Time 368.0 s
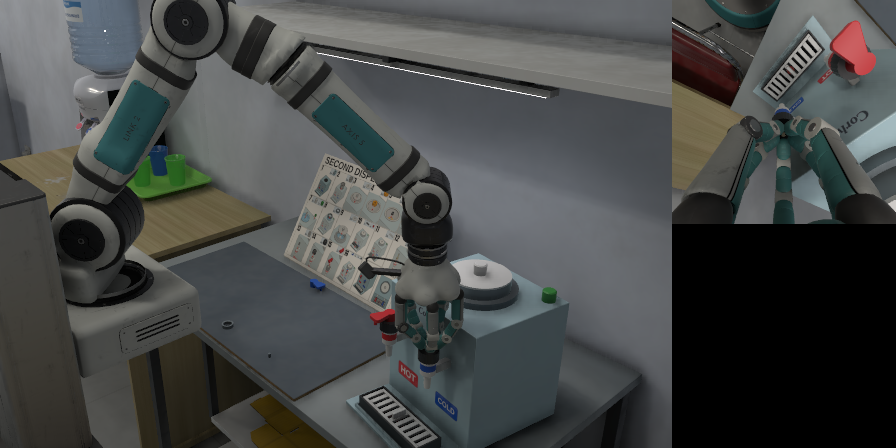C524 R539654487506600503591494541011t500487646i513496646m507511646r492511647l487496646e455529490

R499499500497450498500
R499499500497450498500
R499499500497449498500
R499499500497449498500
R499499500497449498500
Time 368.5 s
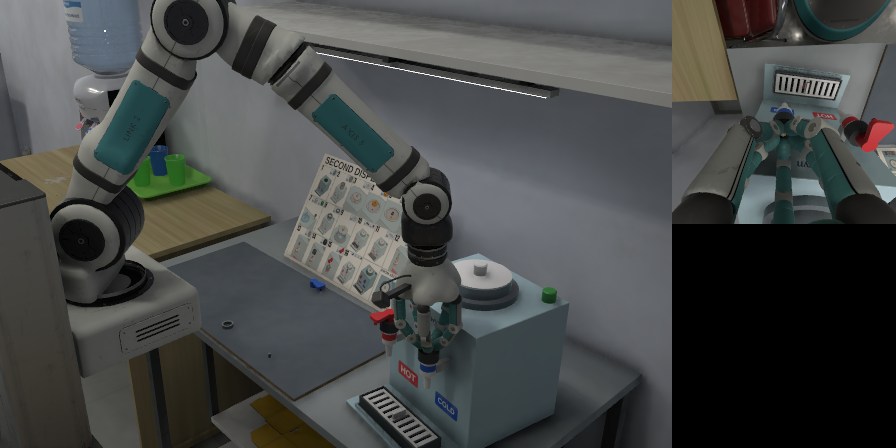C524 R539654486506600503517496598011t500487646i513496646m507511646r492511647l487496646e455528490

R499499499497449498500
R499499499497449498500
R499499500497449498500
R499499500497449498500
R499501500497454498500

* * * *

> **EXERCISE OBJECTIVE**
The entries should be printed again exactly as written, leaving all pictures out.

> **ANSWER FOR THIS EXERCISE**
Time 368.0 s
C524 R539654487506600503591494541011t500487646i513496646m507511646r492511647l487496646e455529490

R499499500497450498500
R499499500497450498500
R499499500497449498500
R499499500497449498500
R499499500497449498500
Time 368.5 s
C524 R539654486506600503517496598011t500487646i513496646m507511646r492511647l487496646e455528490

R499499499497449498500
R499499499497449498500
R499499500497449498500
R499499500497449498500
R499501500497454498500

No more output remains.